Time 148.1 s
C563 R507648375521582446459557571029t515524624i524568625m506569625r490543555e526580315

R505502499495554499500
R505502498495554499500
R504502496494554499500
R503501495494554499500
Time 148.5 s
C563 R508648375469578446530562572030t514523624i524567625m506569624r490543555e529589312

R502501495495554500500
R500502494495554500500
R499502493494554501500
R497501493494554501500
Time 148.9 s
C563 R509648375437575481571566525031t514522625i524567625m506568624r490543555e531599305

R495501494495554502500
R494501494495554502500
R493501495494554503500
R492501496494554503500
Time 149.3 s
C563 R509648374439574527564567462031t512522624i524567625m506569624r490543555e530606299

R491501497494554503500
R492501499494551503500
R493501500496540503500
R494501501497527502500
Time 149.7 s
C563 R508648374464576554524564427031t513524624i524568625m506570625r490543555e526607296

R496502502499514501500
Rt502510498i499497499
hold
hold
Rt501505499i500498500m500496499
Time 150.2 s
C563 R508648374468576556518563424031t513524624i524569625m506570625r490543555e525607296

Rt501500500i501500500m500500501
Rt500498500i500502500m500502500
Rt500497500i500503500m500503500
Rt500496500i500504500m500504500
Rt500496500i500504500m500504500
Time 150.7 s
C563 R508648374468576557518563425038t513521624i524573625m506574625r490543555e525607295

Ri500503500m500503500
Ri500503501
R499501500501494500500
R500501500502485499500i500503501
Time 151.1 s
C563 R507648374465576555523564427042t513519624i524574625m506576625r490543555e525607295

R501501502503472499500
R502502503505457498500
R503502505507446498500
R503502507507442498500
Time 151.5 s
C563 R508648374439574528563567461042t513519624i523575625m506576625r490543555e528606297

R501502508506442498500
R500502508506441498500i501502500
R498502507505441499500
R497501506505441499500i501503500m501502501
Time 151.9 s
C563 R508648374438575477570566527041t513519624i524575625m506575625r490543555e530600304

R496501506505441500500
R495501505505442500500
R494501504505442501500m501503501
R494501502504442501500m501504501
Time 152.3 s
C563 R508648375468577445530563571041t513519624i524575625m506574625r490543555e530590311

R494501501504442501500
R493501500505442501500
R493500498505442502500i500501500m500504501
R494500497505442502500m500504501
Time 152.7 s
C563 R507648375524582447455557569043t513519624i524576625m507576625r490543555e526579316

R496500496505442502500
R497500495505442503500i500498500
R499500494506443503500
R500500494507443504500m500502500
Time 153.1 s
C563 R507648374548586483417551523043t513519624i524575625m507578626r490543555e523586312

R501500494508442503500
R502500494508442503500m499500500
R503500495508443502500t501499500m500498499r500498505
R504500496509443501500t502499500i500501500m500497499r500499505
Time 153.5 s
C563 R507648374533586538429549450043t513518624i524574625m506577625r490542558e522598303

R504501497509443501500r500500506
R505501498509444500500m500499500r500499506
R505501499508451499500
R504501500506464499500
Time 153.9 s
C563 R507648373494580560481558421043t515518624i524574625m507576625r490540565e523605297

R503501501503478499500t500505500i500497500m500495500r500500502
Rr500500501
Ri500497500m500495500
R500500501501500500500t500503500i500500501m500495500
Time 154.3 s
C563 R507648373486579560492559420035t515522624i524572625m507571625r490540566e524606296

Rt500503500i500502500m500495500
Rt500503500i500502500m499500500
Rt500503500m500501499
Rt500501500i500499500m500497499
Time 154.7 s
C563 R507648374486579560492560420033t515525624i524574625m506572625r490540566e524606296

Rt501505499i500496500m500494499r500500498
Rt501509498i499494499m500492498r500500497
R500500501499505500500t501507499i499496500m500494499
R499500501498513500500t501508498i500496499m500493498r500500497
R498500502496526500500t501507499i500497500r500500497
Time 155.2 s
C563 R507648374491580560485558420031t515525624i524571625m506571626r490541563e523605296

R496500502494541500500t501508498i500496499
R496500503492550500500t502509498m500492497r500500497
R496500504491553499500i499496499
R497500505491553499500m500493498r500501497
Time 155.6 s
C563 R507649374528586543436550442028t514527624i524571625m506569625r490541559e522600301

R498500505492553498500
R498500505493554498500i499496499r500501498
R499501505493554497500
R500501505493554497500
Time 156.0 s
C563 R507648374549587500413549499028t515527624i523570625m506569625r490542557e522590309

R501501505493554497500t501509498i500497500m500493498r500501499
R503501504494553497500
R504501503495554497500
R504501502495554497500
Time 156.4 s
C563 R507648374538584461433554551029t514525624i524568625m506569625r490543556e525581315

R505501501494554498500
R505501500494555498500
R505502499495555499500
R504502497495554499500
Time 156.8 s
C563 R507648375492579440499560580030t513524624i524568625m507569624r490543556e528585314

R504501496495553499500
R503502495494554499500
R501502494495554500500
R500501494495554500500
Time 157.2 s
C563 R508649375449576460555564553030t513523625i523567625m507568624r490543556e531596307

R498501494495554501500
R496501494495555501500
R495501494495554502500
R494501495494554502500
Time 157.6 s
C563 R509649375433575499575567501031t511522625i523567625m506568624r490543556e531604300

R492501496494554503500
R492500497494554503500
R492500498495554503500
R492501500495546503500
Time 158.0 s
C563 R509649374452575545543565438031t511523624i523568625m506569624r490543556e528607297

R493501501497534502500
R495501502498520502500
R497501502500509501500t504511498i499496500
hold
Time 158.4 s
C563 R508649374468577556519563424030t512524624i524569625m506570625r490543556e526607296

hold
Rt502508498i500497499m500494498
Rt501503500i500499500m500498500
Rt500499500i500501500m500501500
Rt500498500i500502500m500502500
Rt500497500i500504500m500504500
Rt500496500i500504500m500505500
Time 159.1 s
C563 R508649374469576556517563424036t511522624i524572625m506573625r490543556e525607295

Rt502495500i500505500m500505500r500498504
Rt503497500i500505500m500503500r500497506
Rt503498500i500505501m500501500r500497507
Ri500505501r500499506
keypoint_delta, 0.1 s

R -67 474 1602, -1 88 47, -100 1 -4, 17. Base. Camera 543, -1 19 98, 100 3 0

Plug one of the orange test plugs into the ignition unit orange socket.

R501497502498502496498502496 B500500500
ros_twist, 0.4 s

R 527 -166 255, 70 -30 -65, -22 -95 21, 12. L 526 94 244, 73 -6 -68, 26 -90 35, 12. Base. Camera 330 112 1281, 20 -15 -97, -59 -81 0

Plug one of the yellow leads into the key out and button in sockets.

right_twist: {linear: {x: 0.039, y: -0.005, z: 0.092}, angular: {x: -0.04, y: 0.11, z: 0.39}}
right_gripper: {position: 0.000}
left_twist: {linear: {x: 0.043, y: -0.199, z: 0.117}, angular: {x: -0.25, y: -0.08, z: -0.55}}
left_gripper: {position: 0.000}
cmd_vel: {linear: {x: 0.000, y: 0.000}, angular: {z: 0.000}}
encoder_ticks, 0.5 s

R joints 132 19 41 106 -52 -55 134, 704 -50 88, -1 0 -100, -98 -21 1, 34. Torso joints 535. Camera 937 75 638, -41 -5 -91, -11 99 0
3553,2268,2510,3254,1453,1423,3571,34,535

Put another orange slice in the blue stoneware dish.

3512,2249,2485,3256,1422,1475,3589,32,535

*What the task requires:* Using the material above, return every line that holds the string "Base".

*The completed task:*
R -67 474 1602, -1 88 47, -100 1 -4, 17. Base. Camera 543, -1 19 98, 100 3 0
R 527 -166 255, 70 -30 -65, -22 -95 21, 12. L 526 94 244, 73 -6 -68, 26 -90 35, 12. Base. Camera 330 112 1281, 20 -15 -97, -59 -81 0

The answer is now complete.